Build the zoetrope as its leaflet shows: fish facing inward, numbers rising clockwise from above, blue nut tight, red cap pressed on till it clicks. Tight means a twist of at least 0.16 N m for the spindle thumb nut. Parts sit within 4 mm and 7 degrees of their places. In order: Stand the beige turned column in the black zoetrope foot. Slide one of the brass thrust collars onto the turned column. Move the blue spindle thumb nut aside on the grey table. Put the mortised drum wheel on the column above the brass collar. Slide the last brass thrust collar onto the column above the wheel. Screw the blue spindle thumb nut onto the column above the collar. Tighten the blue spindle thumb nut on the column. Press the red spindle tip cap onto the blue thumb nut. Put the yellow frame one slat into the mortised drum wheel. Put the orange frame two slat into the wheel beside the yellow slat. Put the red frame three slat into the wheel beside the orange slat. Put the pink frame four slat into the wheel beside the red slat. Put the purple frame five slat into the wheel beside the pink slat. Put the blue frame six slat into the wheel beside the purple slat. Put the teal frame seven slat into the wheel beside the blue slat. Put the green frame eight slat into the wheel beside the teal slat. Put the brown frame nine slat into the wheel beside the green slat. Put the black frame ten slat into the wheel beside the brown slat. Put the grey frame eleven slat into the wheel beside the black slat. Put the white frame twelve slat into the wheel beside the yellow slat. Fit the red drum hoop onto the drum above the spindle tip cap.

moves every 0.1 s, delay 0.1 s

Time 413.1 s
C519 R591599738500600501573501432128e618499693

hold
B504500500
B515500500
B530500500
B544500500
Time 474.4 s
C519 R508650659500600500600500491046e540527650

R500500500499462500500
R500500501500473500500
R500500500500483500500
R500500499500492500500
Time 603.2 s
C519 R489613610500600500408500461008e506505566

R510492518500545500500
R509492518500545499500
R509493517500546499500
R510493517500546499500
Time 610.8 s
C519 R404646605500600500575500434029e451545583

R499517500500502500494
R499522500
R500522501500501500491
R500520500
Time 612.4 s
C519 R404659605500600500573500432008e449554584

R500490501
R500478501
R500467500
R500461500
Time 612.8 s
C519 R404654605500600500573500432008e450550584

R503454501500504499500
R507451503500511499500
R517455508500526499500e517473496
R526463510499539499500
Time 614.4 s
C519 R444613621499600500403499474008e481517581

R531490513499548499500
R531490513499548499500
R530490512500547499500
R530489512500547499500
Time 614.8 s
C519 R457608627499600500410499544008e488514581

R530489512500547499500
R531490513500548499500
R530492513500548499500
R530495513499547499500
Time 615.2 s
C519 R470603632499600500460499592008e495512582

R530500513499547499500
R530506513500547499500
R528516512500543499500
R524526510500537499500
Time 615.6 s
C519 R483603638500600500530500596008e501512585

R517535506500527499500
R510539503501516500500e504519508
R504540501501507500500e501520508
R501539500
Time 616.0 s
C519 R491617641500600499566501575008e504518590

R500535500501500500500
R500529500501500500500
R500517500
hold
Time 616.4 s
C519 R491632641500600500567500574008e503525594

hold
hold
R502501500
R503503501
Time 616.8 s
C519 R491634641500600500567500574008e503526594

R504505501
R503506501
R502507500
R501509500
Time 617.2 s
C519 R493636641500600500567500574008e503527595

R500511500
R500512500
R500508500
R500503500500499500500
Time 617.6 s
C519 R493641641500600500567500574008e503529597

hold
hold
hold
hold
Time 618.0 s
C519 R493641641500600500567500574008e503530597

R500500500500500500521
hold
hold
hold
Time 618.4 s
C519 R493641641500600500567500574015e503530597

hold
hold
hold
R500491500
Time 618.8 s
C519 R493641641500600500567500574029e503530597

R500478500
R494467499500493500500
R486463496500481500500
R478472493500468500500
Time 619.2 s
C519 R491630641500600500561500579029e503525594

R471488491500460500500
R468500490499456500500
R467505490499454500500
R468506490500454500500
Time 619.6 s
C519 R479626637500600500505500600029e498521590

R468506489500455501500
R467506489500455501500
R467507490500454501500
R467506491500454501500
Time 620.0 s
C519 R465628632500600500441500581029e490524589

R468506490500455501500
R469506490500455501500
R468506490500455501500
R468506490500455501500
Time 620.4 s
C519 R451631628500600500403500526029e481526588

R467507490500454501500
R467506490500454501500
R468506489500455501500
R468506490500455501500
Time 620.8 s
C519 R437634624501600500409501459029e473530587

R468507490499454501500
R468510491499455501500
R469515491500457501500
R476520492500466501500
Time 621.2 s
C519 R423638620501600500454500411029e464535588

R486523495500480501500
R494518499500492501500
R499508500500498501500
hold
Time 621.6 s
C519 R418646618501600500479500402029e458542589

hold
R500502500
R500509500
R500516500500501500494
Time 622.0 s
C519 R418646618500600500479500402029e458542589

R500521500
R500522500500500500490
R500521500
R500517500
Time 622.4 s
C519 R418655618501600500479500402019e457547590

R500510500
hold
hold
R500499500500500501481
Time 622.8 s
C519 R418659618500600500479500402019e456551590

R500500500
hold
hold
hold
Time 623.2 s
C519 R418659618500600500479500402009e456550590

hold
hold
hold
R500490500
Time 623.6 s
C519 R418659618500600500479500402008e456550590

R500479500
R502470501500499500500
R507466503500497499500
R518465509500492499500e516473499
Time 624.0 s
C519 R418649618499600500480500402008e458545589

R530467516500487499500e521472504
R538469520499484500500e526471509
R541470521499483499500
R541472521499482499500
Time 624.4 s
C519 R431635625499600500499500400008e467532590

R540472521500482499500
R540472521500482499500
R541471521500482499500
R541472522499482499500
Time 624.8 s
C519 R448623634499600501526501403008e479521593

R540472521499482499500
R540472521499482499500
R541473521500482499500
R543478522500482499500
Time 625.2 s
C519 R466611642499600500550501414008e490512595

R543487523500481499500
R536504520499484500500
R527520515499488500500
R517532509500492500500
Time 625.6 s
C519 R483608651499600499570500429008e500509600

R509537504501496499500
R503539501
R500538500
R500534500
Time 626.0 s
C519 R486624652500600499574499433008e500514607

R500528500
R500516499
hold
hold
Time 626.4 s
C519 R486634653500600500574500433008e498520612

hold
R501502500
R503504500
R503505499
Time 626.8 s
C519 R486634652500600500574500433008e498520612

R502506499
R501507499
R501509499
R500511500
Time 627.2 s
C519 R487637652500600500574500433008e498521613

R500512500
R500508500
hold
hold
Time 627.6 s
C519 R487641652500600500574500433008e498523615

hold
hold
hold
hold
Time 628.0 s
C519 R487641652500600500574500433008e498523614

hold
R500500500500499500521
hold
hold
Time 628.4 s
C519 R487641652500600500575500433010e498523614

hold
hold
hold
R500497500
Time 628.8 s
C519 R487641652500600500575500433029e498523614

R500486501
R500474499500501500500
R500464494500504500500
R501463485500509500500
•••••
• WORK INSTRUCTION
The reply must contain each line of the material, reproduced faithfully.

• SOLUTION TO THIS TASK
Build the zoetrope as its leaflet shows: fish facing inward, numbers rising clockwise from above, blue nut tight, red cap pressed on till it clicks. Tight means a twist of at least 0.16 N m for the spindle thumb nut. Parts sit within 4 mm and 7 degrees of their places. In order: Stand the beige turned column in the black zoetrope foot. Slide one of the brass thrust collars onto the turned column. Move the blue spindle thumb nut aside on the grey table. Put the mortised drum wheel on the column above the brass collar. Slide the last brass thrust collar onto the column above the wheel. Screw the blue spindle thumb nut onto the column above the collar. Tighten the blue spindle thumb nut on the column. Press the red spindle tip cap onto the blue thumb nut. Put the yellow frame one slat into the mortised drum wheel. Put the orange frame two slat into the wheel beside the yellow slat. Put the red frame three slat into the wheel beside the orange slat. Put the pink frame four slat into the wheel beside the red slat. Put the purple frame five slat into the wheel beside the pink slat. Put the blue frame six slat into the wheel beside the purple slat. Put the teal frame seven slat into the wheel beside the blue slat. Put the green frame eight slat into the wheel beside the teal slat. Put the brown frame nine slat into the wheel beside the green slat. Put the black frame ten slat into the wheel beside the brown slat. Put the grey frame eleven slat into the wheel beside the black slat. Put the white frame twelve slat into the wheel beside the yellow slat. Fit the red drum hoop onto the drum above the spindle tip cap.

moves every 0.1 s, delay 0.1 s

Time 413.1 s
C519 R591599738500600501573501432128e618499693

hold
B504500500
B515500500
B530500500
B544500500
Time 474.4 s
C519 R508650659500600500600500491046e540527650

R500500500499462500500
R500500501500473500500
R500500500500483500500
R500500499500492500500
Time 603.2 s
C519 R489613610500600500408500461008e506505566

R510492518500545500500
R509492518500545499500
R509493517500546499500
R510493517500546499500
Time 610.8 s
C519 R404646605500600500575500434029e451545583

R499517500500502500494
R499522500
R500522501500501500491
R500520500
Time 612.4 s
C519 R404659605500600500573500432008e449554584

R500490501
R500478501
R500467500
R500461500
Time 612.8 s
C519 R404654605500600500573500432008e450550584

R503454501500504499500
R507451503500511499500
R517455508500526499500e517473496
R526463510499539499500
Time 614.4 s
C519 R444613621499600500403499474008e481517581

R531490513499548499500
R531490513499548499500
R530490512500547499500
R530489512500547499500
Time 614.8 s
C519 R457608627499600500410499544008e488514581

R530489512500547499500
R531490513500548499500
R530492513500548499500
R530495513499547499500
Time 615.2 s
C519 R470603632499600500460499592008e495512582

R530500513499547499500
R530506513500547499500
R528516512500543499500
R524526510500537499500
Time 615.6 s
C519 R483603638500600500530500596008e501512585

R517535506500527499500
R510539503501516500500e504519508
R504540501501507500500e501520508
R501539500
Time 616.0 s
C519 R491617641500600499566501575008e504518590

R500535500501500500500
R500529500501500500500
R500517500
hold
Time 616.4 s
C519 R491632641500600500567500574008e503525594

hold
hold
R502501500
R503503501
Time 616.8 s
C519 R491634641500600500567500574008e503526594

R504505501
R503506501
R502507500
R501509500
Time 617.2 s
C519 R493636641500600500567500574008e503527595

R500511500
R500512500
R500508500
R500503500500499500500
Time 617.6 s
C519 R493641641500600500567500574008e503529597

hold
hold
hold
hold
Time 618.0 s
C519 R493641641500600500567500574008e503530597

R500500500500500500521
hold
hold
hold
Time 618.4 s
C519 R493641641500600500567500574015e503530597

hold
hold
hold
R500491500
Time 618.8 s
C519 R493641641500600500567500574029e503530597

R500478500
R494467499500493500500
R486463496500481500500
R478472493500468500500
Time 619.2 s
C519 R491630641500600500561500579029e503525594

R471488491500460500500
R468500490499456500500
R467505490499454500500
R468506490500454500500
Time 619.6 s
C519 R479626637500600500505500600029e498521590

R468506489500455501500
R467506489500455501500
R467507490500454501500
R467506491500454501500
Time 620.0 s
C519 R465628632500600500441500581029e490524589

R468506490500455501500
R469506490500455501500
R468506490500455501500
R468506490500455501500
Time 620.4 s
C519 R451631628500600500403500526029e481526588

R467507490500454501500
R467506490500454501500
R468506489500455501500
R468506490500455501500
Time 620.8 s
C519 R437634624501600500409501459029e473530587

R468507490499454501500
R468510491499455501500
R469515491500457501500
R476520492500466501500
Time 621.2 s
C519 R423638620501600500454500411029e464535588

R486523495500480501500
R494518499500492501500
R499508500500498501500
hold
Time 621.6 s
C519 R418646618501600500479500402029e458542589

hold
R500502500
R500509500
R500516500500501500494
Time 622.0 s
C519 R418646618500600500479500402029e458542589

R500521500
R500522500500500500490
R500521500
R500517500
Time 622.4 s
C519 R418655618501600500479500402019e457547590

R500510500
hold
hold
R500499500500500501481
Time 622.8 s
C519 R418659618500600500479500402019e456551590

R500500500
hold
hold
hold
Time 623.2 s
C519 R418659618500600500479500402009e456550590

hold
hold
hold
R500490500
Time 623.6 s
C519 R418659618500600500479500402008e456550590

R500479500
R502470501500499500500
R507466503500497499500
R518465509500492499500e516473499
Time 624.0 s
C519 R418649618499600500480500402008e458545589

R530467516500487499500e521472504
R538469520499484500500e526471509
R541470521499483499500
R541472521499482499500
Time 624.4 s
C519 R431635625499600500499500400008e467532590

R540472521500482499500
R540472521500482499500
R541471521500482499500
R541472522499482499500
Time 624.8 s
C519 R448623634499600501526501403008e479521593

R540472521499482499500
R540472521499482499500
R541473521500482499500
R543478522500482499500
Time 625.2 s
C519 R466611642499600500550501414008e490512595

R543487523500481499500
R536504520499484500500
R527520515499488500500
R517532509500492500500
Time 625.6 s
C519 R483608651499600499570500429008e500509600

R509537504501496499500
R503539501
R500538500
R500534500
Time 626.0 s
C519 R486624652500600499574499433008e500514607

R500528500
R500516499
hold
hold
Time 626.4 s
C519 R486634653500600500574500433008e498520612

hold
R501502500
R503504500
R503505499
Time 626.8 s
C519 R486634652500600500574500433008e498520612

R502506499
R501507499
R501509499
R500511500
Time 627.2 s
C519 R487637652500600500574500433008e498521613

R500512500
R500508500
hold
hold
Time 627.6 s
C519 R487641652500600500574500433008e498523615

hold
hold
hold
hold
Time 628.0 s
C519 R487641652500600500574500433008e498523614

hold
R500500500500499500521
hold
hold
Time 628.4 s
C519 R487641652500600500575500433010e498523614

hold
hold
hold
R500497500
Time 628.8 s
C519 R487641652500600500575500433029e498523614

R500486501
R500474499500501500500
R500464494500504500500
R501463485500509500500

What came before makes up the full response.